With every executive who sees the value in creating cleaner, more efficient forms of energy and transport, there is another who believes that they will only make a small a difference. The seemingly glacial pace of change within some companies is evidence that renewables and next-generation transportation are sometimes seen as a science project rather than a business driver.

“I would say those executives lack imagination,” says Vaitheeswaran. “When you talk about a sustainable future–one that can meet the needs of six, seven, eight billion people on earth in a fashion that is consistent with a planet worthy of our grandchildren–it seems to me there is absolutely no future for burning fossil fuels in the dirty and inefficient way that we do today.”

The pillars of instability that Vaitheeswaran points to–climate change, geopolitics and energy poverty–are so big, companies can no longer avoid them. These pillars will be the foundation of company growth and wealth creation in the new energy economy, he says.

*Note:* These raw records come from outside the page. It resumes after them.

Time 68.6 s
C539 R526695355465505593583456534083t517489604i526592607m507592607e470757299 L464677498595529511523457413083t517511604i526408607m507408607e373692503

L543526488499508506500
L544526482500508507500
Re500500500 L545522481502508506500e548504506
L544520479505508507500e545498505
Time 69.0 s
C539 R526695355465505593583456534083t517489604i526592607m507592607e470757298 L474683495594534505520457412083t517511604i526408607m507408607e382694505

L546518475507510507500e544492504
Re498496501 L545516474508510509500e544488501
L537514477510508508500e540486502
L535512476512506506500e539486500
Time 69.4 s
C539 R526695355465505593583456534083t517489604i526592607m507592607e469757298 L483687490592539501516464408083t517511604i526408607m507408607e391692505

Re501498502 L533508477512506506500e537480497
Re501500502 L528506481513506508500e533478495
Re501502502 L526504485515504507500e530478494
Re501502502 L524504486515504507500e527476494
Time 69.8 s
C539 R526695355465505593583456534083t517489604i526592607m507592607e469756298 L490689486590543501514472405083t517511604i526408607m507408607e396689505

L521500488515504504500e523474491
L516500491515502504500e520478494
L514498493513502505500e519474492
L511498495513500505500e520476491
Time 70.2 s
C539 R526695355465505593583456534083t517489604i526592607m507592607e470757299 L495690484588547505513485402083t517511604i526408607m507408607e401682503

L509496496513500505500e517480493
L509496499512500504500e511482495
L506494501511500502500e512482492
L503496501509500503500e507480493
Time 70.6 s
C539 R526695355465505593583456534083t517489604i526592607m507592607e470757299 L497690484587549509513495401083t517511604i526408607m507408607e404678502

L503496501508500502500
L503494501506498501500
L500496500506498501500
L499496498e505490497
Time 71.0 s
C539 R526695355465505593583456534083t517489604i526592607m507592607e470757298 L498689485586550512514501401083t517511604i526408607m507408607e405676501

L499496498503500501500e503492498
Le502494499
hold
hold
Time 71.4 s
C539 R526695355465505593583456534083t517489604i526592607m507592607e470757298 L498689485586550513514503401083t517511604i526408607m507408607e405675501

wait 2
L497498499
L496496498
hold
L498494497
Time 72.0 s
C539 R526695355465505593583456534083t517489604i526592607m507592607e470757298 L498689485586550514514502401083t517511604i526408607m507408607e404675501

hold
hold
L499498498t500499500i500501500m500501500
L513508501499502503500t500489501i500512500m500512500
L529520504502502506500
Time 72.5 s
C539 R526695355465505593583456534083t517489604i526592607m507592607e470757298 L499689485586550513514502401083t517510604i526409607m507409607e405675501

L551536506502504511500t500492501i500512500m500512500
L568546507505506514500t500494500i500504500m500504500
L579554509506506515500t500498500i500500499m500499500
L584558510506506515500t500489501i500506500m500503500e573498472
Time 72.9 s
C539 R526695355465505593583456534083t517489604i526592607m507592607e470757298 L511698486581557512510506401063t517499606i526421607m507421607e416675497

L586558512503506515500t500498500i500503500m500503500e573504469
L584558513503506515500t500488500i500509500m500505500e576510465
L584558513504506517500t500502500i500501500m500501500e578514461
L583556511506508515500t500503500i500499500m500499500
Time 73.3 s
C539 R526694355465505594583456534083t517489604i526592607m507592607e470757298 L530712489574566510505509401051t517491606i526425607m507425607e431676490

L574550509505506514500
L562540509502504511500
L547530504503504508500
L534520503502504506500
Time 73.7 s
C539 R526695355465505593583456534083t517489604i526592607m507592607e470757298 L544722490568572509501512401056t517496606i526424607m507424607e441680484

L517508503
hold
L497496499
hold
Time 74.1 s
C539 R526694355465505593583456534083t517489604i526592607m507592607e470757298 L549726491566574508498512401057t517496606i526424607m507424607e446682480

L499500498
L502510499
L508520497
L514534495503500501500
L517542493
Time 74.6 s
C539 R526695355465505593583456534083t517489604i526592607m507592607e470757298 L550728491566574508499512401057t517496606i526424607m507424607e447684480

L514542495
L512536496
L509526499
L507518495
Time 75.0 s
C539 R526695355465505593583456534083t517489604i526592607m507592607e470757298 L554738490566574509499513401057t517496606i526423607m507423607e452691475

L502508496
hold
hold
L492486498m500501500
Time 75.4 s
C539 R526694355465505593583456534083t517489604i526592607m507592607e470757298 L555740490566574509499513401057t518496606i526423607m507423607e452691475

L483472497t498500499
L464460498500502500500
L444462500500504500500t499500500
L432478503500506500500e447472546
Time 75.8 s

Overturning the capital stock of the most capital intensive industries in the world is a very daunting task. But as we look to the future, we can learn from the past. Like the entrepreneurs and corporations that experimented with new technologies and business models more than a century ago, today’s energy companies can succeed by taking chances and embracing the unknown.

“I like to think of my view as one taking the long sweep of history,” says Vaitheeswaran. “We got to where we are by taking risks and embracing change. That is something we are in need of today.”

Vijay Vaitheeswaran moderated a plenary session at PennWell’s POWER-GEN Europe conference in Cologne, Germany last June.